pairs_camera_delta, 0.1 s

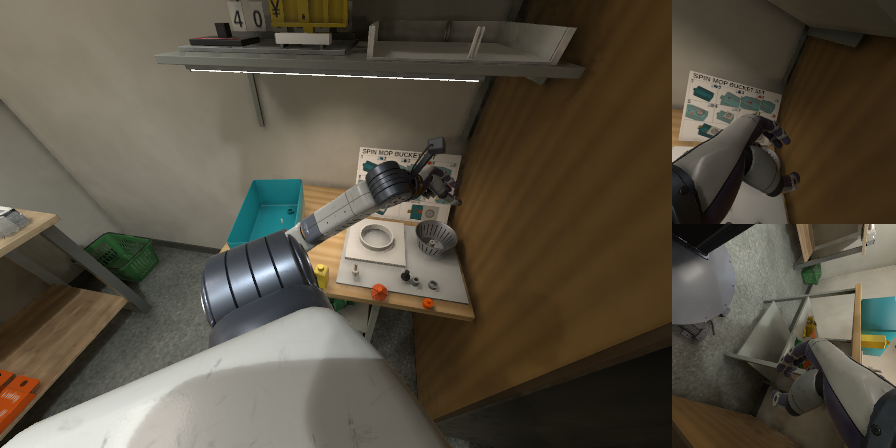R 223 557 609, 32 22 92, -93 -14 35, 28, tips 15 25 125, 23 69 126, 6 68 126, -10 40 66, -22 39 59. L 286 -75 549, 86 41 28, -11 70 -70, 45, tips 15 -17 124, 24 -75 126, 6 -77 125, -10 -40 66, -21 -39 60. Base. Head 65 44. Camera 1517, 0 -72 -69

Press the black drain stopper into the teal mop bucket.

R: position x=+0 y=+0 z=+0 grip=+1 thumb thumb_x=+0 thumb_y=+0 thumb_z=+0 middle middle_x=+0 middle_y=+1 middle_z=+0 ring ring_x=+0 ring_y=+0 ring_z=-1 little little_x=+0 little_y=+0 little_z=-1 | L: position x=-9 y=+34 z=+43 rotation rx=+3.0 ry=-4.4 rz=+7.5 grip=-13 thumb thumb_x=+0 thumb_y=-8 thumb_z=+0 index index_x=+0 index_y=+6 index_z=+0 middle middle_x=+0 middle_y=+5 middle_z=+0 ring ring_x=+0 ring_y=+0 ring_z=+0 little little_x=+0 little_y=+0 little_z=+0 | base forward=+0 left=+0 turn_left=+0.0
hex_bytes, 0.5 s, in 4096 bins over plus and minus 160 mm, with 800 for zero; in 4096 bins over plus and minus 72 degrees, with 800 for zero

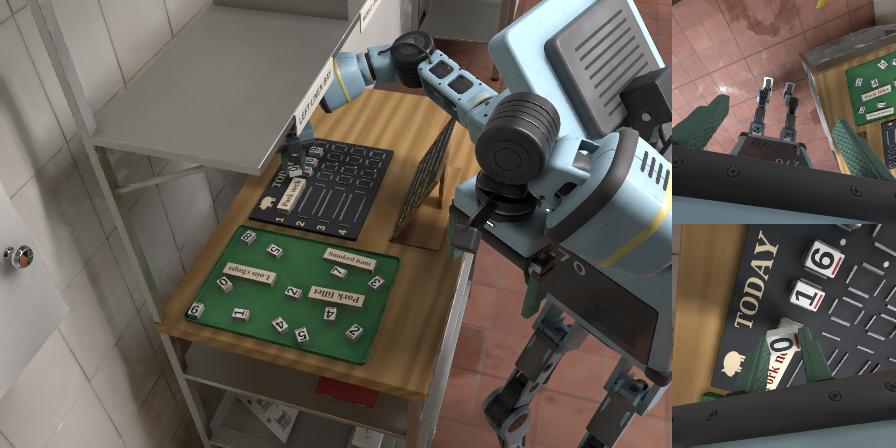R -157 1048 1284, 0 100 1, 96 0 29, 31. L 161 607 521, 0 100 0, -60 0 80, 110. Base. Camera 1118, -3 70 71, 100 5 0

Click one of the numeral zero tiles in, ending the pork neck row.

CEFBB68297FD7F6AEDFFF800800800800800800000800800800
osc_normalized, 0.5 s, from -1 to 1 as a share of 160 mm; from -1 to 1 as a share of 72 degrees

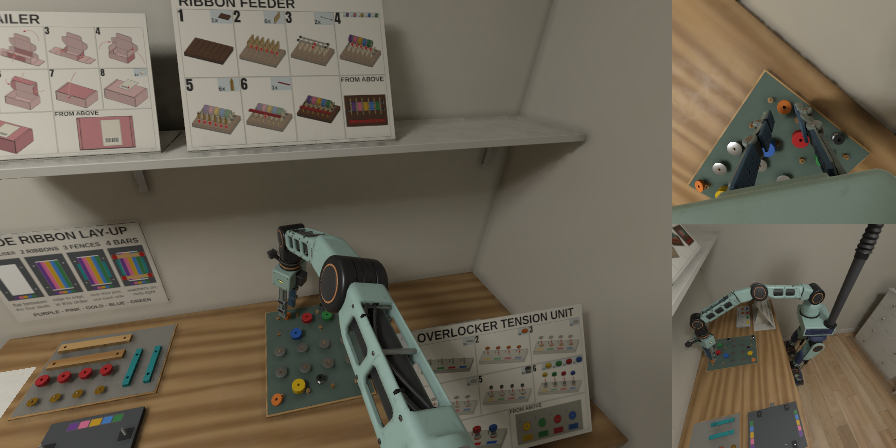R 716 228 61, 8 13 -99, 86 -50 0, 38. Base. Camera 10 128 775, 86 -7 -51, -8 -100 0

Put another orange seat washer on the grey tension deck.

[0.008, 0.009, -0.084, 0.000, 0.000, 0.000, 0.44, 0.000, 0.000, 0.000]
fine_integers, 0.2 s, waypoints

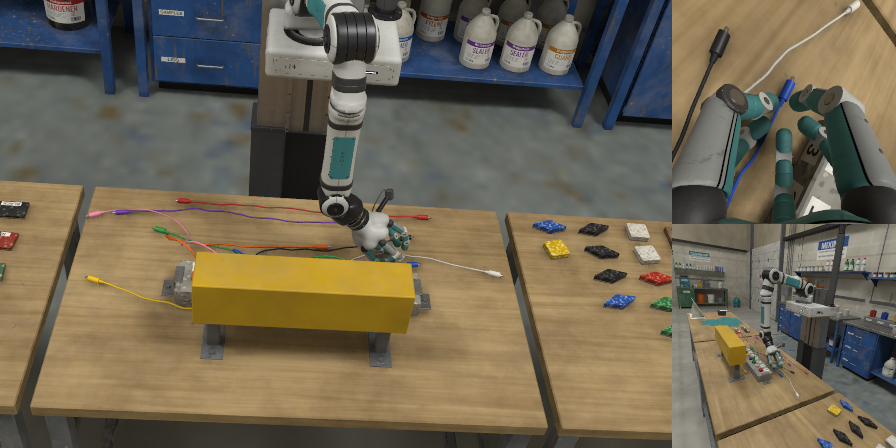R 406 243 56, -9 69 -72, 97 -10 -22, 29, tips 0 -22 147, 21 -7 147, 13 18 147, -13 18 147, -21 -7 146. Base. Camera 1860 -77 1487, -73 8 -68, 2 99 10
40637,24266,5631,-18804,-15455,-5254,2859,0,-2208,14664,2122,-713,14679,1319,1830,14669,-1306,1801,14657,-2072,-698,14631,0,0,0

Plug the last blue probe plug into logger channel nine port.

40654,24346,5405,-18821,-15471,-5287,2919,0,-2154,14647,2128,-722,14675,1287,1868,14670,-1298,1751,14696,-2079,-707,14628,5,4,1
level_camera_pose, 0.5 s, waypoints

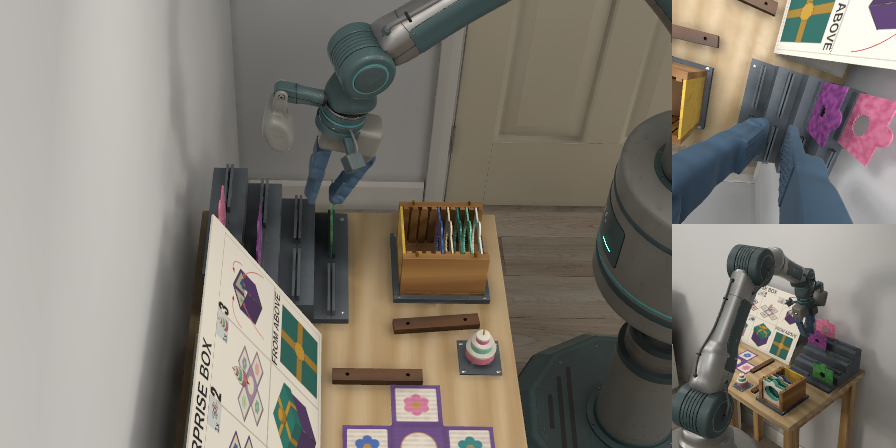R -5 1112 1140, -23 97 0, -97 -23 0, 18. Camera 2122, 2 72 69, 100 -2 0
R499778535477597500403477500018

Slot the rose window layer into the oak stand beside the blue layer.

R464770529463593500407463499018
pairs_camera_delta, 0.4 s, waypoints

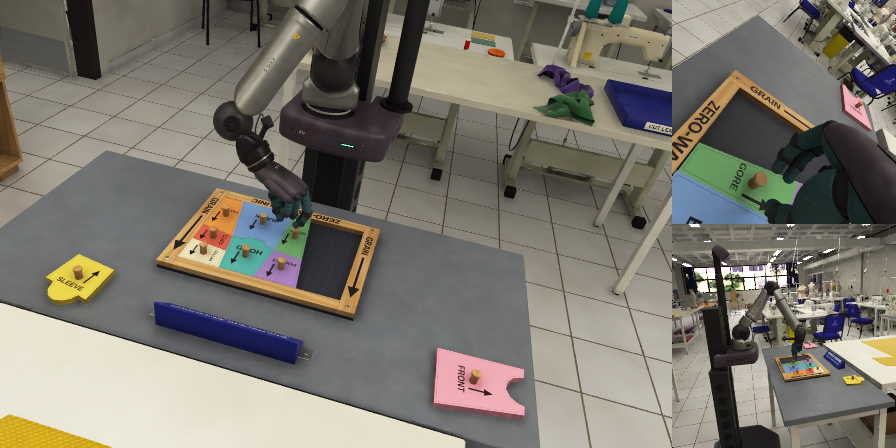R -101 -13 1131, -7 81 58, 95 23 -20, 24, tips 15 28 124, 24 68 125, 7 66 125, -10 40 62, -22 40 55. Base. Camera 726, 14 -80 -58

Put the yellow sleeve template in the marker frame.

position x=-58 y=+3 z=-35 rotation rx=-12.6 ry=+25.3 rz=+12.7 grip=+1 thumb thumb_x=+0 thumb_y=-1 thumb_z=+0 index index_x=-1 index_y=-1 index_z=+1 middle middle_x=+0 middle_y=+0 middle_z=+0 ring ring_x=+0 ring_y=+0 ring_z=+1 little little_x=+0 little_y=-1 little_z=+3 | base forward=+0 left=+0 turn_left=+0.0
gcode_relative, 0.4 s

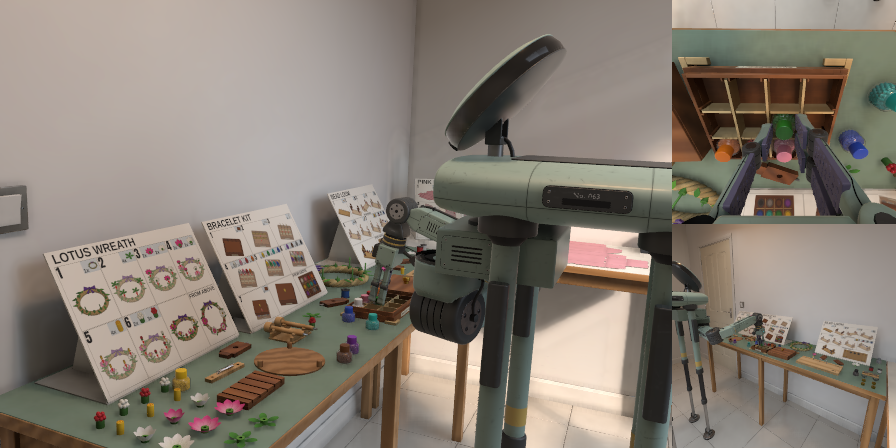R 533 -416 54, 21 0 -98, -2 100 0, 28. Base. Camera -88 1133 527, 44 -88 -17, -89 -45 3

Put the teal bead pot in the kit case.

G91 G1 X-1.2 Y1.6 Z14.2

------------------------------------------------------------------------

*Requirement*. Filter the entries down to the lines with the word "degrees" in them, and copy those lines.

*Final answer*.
hex_bytes, 0.5 s, in 4096 bins over plus and minus 160 mm, with 800 for zero; in 4096 bins over plus and minus 72 degrees, with 800 for zero
osc_normalized, 0.5 s, from -1 to 1 as a share of 160 mm; from -1 to 1 as a share of 72 degrees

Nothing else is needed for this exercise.